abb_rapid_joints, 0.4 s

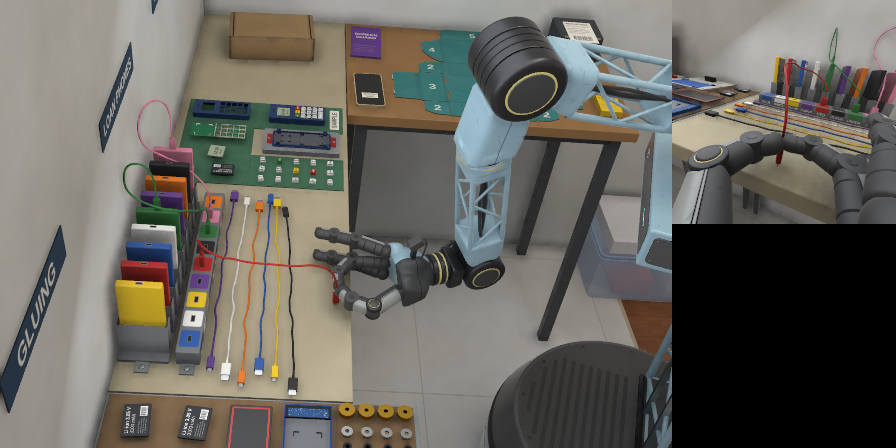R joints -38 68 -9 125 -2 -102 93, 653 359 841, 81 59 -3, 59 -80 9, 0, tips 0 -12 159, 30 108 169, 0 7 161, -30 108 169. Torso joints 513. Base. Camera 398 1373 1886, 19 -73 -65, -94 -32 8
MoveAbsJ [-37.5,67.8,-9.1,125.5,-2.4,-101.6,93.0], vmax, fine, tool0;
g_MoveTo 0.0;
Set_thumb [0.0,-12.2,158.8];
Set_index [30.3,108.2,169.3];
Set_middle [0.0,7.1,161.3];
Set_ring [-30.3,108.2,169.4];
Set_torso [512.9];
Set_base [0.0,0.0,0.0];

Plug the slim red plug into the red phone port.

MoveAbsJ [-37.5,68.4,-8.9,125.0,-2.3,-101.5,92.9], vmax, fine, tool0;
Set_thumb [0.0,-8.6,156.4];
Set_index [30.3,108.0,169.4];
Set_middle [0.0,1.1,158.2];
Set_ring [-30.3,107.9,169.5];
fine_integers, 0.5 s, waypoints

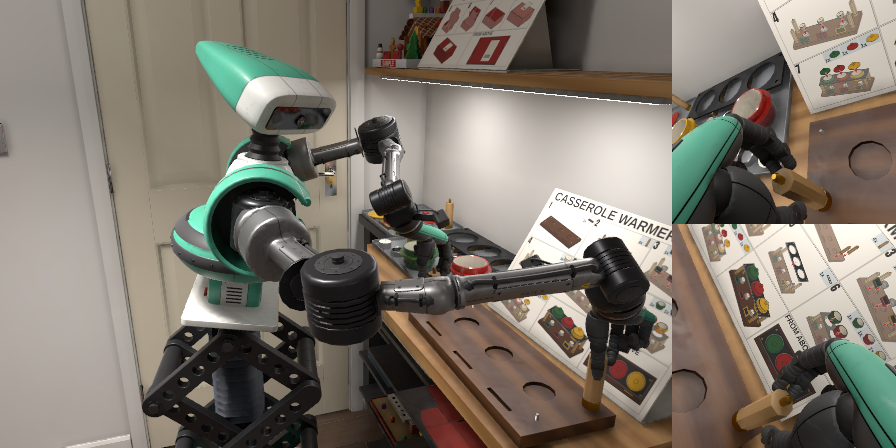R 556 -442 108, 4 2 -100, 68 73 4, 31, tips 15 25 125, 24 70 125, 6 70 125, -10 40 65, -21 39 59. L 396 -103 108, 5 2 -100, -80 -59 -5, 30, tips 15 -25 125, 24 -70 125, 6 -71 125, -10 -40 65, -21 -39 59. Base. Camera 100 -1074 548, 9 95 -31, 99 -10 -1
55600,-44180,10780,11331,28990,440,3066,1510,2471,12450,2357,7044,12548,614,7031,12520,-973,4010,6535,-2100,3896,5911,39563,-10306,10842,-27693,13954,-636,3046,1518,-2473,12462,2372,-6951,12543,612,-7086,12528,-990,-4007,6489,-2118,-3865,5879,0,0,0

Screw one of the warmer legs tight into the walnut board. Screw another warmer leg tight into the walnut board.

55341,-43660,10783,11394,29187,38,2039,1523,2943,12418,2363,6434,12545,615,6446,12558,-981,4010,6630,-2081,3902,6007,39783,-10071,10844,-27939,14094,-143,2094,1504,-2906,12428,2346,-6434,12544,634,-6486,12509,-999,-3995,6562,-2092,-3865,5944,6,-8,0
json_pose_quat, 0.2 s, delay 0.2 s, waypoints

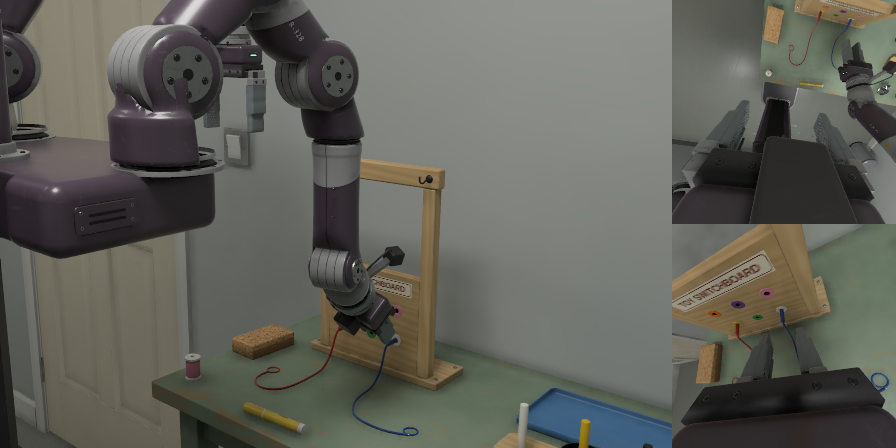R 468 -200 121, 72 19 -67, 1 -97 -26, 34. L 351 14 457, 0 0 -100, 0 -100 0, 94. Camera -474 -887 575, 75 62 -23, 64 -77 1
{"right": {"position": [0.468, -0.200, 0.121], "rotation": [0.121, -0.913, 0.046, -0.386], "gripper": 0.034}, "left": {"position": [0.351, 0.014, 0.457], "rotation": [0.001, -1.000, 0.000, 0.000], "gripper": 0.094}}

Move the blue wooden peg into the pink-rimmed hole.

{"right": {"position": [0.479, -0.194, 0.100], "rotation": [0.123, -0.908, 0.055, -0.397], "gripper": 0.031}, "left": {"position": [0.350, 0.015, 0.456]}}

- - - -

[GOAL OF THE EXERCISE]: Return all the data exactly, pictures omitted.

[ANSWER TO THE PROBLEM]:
abb_rapid_joints, 0.4 s

R joints -38 68 -9 125 -2 -102 93, 653 359 841, 81 59 -3, 59 -80 9, 0, tips 0 -12 159, 30 108 169, 0 7 161, -30 108 169. Torso joints 513. Base. Camera 398 1373 1886, 19 -73 -65, -94 -32 8
MoveAbsJ [-37.5,67.8,-9.1,125.5,-2.4,-101.6,93.0], vmax, fine, tool0;
g_MoveTo 0.0;
Set_thumb [0.0,-12.2,158.8];
Set_index [30.3,108.2,169.3];
Set_middle [0.0,7.1,161.3];
Set_ring [-30.3,108.2,169.4];
Set_torso [512.9];
Set_base [0.0,0.0,0.0];

Plug the slim red plug into the red phone port.

MoveAbsJ [-37.5,68.4,-8.9,125.0,-2.3,-101.5,92.9], vmax, fine, tool0;
Set_thumb [0.0,-8.6,156.4];
Set_index [30.3,108.0,169.4];
Set_middle [0.0,1.1,158.2];
Set_ring [-30.3,107.9,169.5];
fine_integers, 0.5 s, waypoints

R 556 -442 108, 4 2 -100, 68 73 4, 31, tips 15 25 125, 24 70 125, 6 70 125, -10 40 65, -21 39 59. L 396 -103 108, 5 2 -100, -80 -59 -5, 30, tips 15 -25 125, 24 -70 125, 6 -71 125, -10 -40 65, -21 -39 59. Base. Camera 100 -1074 548, 9 95 -31, 99 -10 -1
55600,-44180,10780,11331,28990,440,3066,1510,2471,12450,2357,7044,12548,614,7031,12520,-973,4010,6535,-2100,3896,5911,39563,-10306,10842,-27693,13954,-636,3046,1518,-2473,12462,2372,-6951,12543,612,-7086,12528,-990,-4007,6489,-2118,-3865,5879,0,0,0

Screw one of the warmer legs tight into the walnut board. Screw another warmer leg tight into the walnut board.

55341,-43660,10783,11394,29187,38,2039,1523,2943,12418,2363,6434,12545,615,6446,12558,-981,4010,6630,-2081,3902,6007,39783,-10071,10844,-27939,14094,-143,2094,1504,-2906,12428,2346,-6434,12544,634,-6486,12509,-999,-3995,6562,-2092,-3865,5944,6,-8,0
json_pose_quat, 0.2 s, delay 0.2 s, waypoints

R 468 -200 121, 72 19 -67, 1 -97 -26, 34. L 351 14 457, 0 0 -100, 0 -100 0, 94. Camera -474 -887 575, 75 62 -23, 64 -77 1
{"right": {"position": [0.468, -0.200, 0.121], "rotation": [0.121, -0.913, 0.046, -0.386], "gripper": 0.034}, "left": {"position": [0.351, 0.014, 0.457], "rotation": [0.001, -1.000, 0.000, 0.000], "gripper": 0.094}}

Move the blue wooden peg into the pink-rimmed hole.

{"right": {"position": [0.479, -0.194, 0.100], "rotation": [0.123, -0.908, 0.055, -0.397], "gripper": 0.031}, "left": {"position": [0.350, 0.015, 0.456]}}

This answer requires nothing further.